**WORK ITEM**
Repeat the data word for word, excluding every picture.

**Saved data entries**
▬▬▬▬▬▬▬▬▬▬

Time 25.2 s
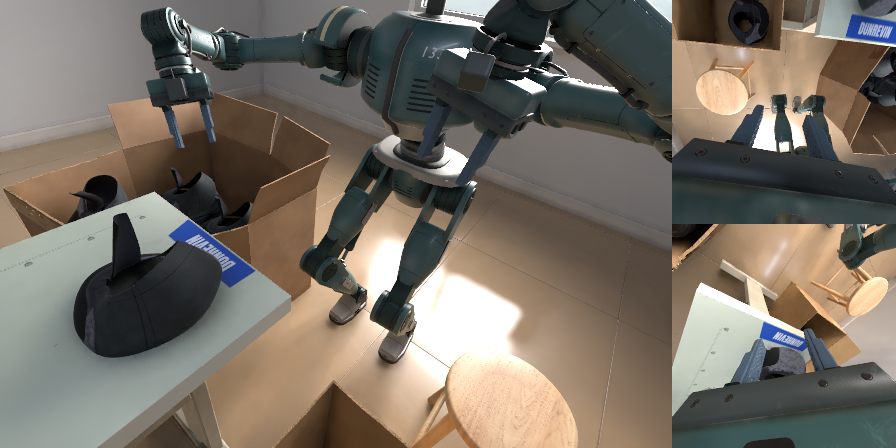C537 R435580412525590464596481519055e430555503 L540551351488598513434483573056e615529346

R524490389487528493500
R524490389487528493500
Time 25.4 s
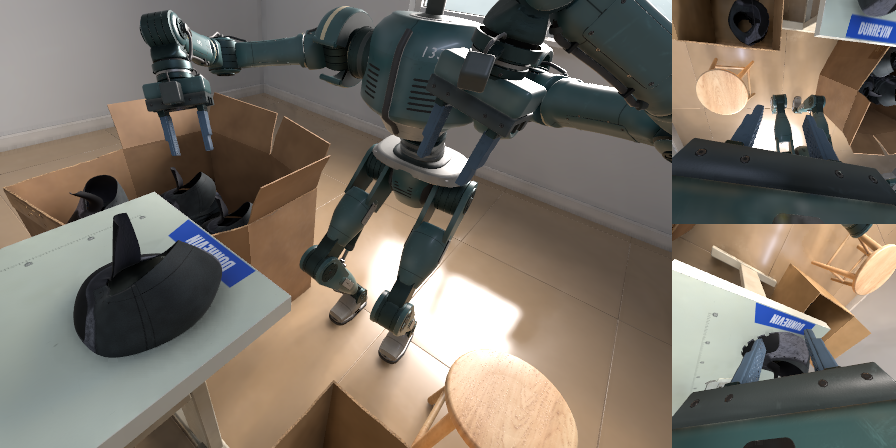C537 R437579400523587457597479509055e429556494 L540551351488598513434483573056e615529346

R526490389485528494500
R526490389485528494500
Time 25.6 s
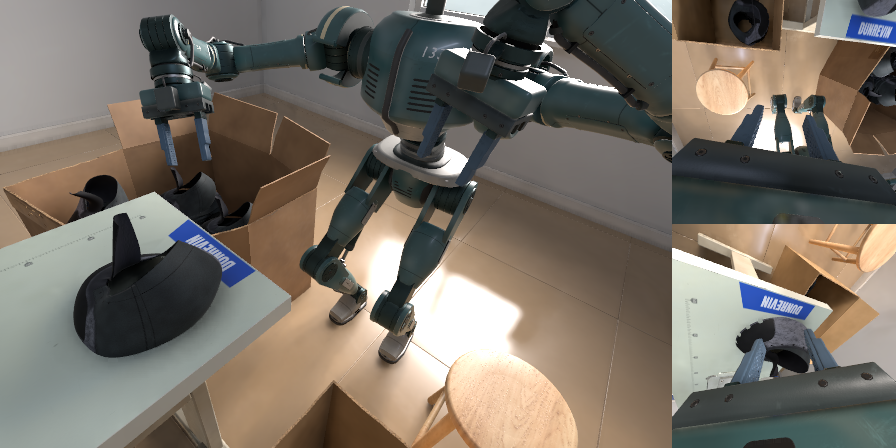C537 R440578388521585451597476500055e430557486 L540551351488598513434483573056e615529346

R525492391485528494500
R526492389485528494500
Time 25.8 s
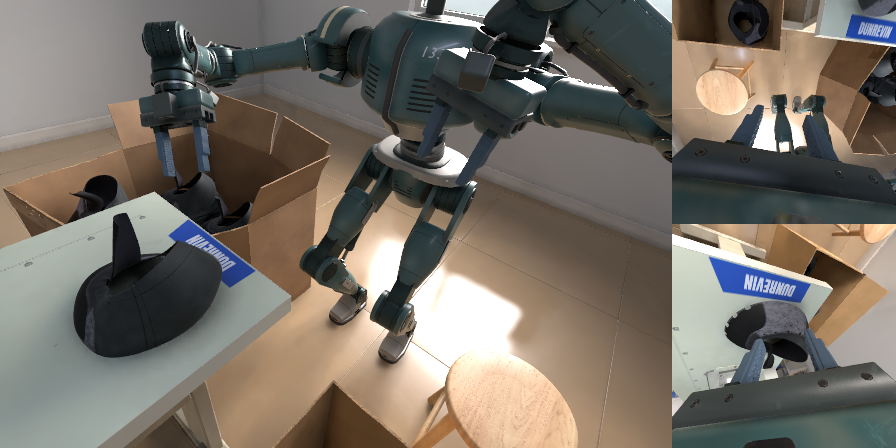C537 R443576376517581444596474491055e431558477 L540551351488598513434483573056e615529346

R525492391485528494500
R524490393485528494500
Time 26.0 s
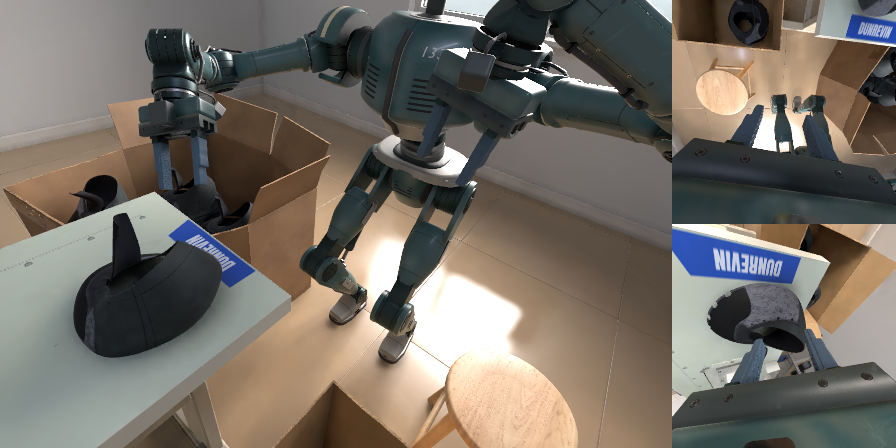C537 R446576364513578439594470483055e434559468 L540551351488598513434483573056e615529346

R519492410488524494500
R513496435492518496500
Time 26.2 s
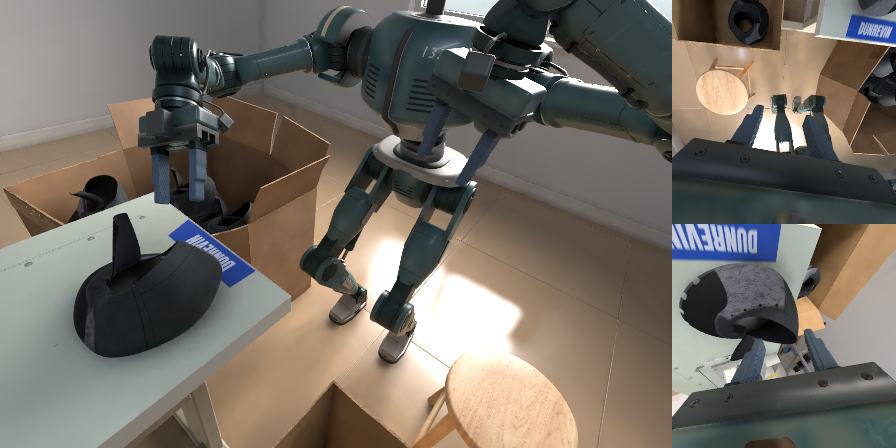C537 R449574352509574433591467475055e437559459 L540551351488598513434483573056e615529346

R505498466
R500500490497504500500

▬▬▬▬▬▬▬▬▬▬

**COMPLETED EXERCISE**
Time 25.2 s
C537 R435580412525590464596481519055e430555503 L540551351488598513434483573056e615529346

R524490389487528493500
R524490389487528493500
Time 25.4 s
C537 R437579400523587457597479509055e429556494 L540551351488598513434483573056e615529346

R526490389485528494500
R526490389485528494500
Time 25.6 s
C537 R440578388521585451597476500055e430557486 L540551351488598513434483573056e615529346

R525492391485528494500
R526492389485528494500
Time 25.8 s
C537 R443576376517581444596474491055e431558477 L540551351488598513434483573056e615529346

R525492391485528494500
R524490393485528494500
Time 26.0 s
C537 R446576364513578439594470483055e434559468 L540551351488598513434483573056e615529346

R519492410488524494500
R513496435492518496500
Time 26.2 s
C537 R449574352509574433591467475055e437559459 L540551351488598513434483573056e615529346

R505498466
R500500490497504500500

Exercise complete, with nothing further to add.